The optical element, wherein the antireflection layer is a low refractive index layer composed of a material having a refractive index lower than that of the basic resin portion.

[10] The optical element according to any one of claims 8 to 8, wherein the antireflection layer is formed of a material having a refractive index lower than that of the basic resin portion. 8. The deviation of! / In claim 1, wherein the refractive index layer and a high refractive index layer made of a material having a refractive index higher than that of the basic resin portion are laminated. The optical element as described in any one.
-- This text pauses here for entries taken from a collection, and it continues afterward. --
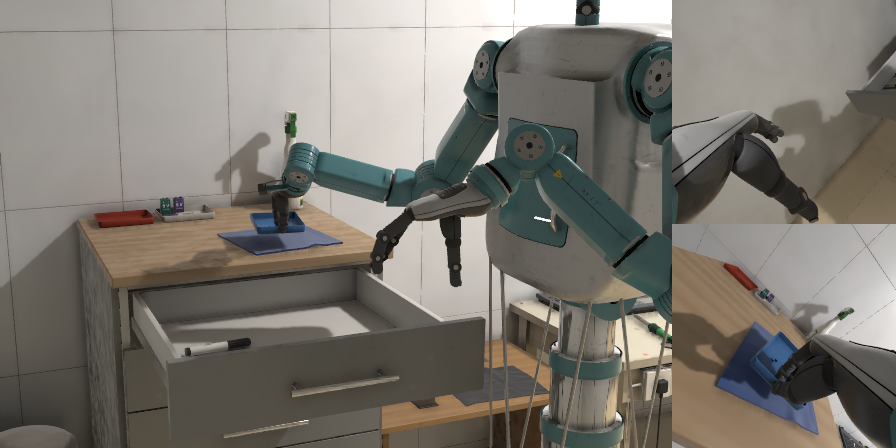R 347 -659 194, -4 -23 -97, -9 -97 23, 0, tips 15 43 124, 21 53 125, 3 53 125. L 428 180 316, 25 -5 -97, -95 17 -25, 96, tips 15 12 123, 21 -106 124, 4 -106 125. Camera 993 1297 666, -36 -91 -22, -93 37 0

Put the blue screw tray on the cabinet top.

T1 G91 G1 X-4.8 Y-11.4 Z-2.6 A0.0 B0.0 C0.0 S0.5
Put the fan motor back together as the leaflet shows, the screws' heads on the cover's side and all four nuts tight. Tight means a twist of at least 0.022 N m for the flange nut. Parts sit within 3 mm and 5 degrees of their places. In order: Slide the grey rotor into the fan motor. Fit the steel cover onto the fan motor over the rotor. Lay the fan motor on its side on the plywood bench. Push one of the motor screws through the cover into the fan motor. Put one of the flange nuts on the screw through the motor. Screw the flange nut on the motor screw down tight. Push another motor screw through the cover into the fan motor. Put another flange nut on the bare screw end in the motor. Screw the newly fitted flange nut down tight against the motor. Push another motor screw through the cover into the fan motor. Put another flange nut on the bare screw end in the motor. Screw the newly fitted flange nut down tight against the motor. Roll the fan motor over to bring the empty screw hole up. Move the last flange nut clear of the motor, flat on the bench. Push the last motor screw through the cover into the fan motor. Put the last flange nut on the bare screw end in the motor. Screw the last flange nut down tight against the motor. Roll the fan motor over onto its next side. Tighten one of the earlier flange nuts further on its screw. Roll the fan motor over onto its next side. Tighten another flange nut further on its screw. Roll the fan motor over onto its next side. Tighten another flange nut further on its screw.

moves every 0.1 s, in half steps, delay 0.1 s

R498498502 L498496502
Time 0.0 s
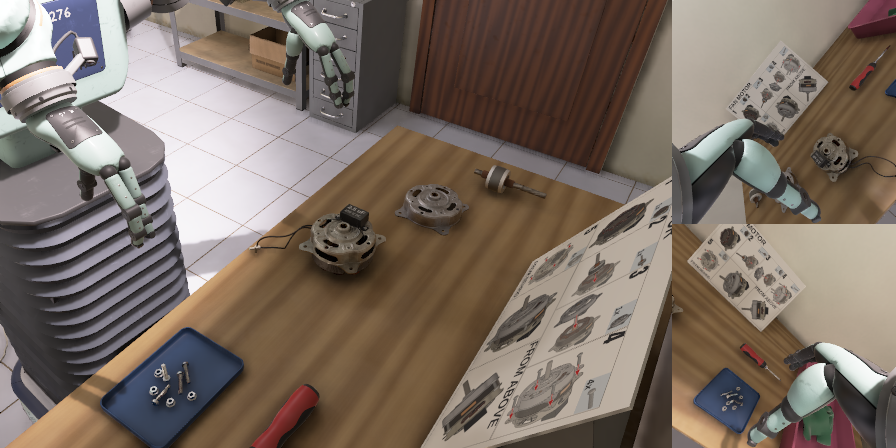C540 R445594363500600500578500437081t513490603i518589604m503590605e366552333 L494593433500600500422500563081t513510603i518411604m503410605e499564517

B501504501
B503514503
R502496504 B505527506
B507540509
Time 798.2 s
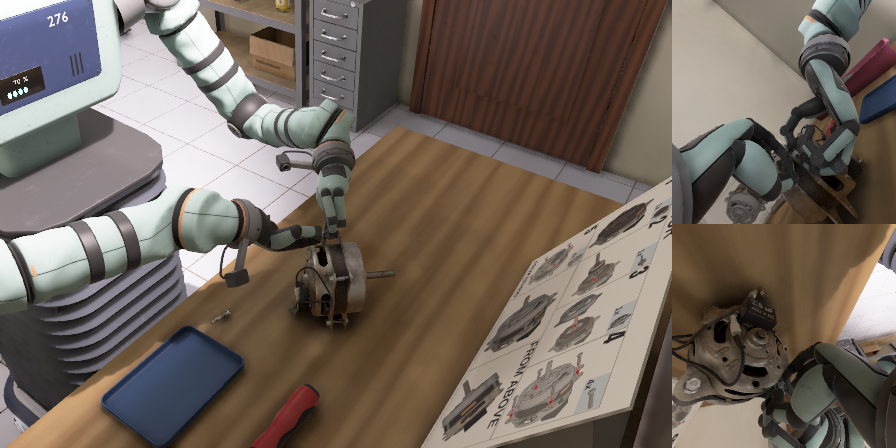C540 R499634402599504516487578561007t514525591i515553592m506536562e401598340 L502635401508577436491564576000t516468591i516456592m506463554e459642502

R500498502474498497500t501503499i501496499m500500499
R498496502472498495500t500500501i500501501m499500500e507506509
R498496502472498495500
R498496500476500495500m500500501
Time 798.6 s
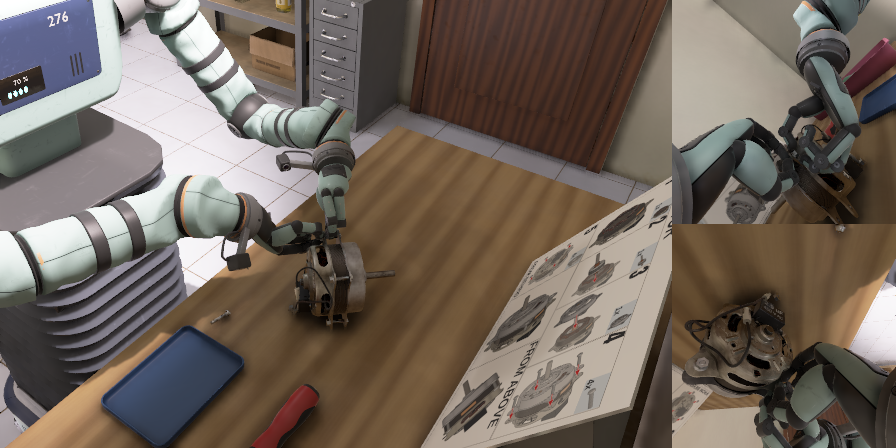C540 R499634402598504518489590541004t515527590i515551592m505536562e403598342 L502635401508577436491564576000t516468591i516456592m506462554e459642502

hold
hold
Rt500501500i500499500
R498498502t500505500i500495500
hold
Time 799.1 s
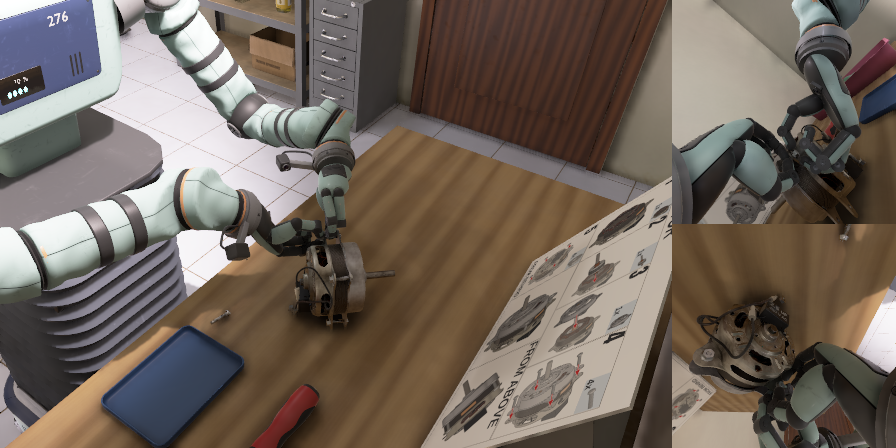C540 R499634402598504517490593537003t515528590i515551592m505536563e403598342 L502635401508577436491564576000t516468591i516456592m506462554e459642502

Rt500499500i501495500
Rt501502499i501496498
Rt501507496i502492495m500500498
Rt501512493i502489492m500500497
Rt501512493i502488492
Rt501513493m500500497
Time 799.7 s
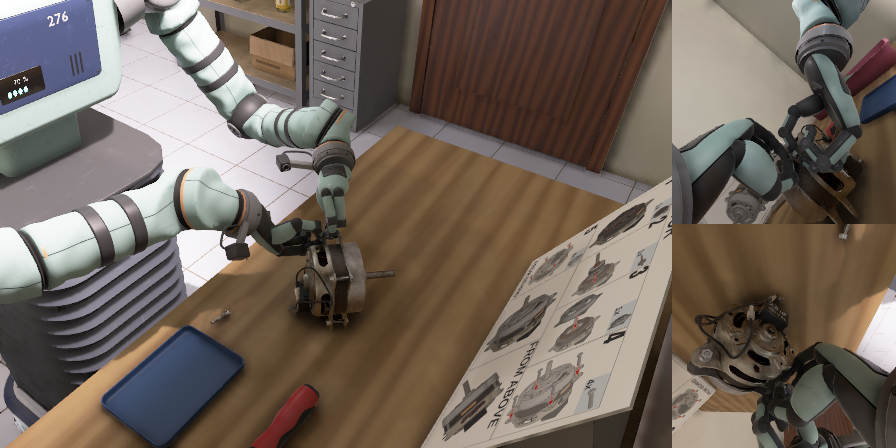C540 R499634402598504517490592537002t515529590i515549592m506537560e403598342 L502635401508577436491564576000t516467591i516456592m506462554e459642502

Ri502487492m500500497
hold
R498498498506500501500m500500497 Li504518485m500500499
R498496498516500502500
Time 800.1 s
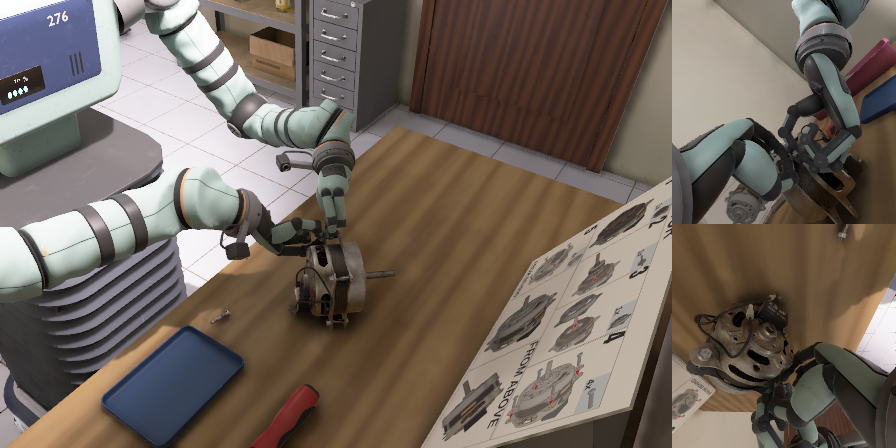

[11] A transfer mold for resin-molding an optical element including an antireflection layer separated by fine protrusions formed on the surface of a basic resin portion formed by resin molding,

 A transfer mold comprising: a basic transfer portion for resin-molding the basic resin portion; and a projection transfer groove for resin-molding the fine protrusion.

[12] A transfer mold manufacturing method for manufacturing a transfer mold for resin-molding an optical element including an antireflection layer separated by fine protrusions formed on the surface of a basic resin part formed by resin molding. ,

 A basic transfer portion forming step for forming a basic transfer portion corresponding to the basic resin portion; and a protrusion transfer groove forming step for forming a protrusion transfer groove corresponding to the fine protrusion portion by patterning the surface of the basic transfer portion;

 A transfer mold manufacturing method comprising:

[13] An optical element manufacturing method for manufacturing an optical element comprising an antireflection layer separated by fine protrusions formed on the surface of a basic resin part formed by resin molding,

 An optical element manufacturing method comprising: a resin molding step of resin-molding the basic resin portion and the fine protrusions; and an antireflection layer laminating step of laminating an antireflection layer on the surface of the basic resin portion.

[14] In the optical element manufacturing method according to claim 13,

 The method of manufacturing an optical element, wherein the antireflection layer is laminated by vapor deposition.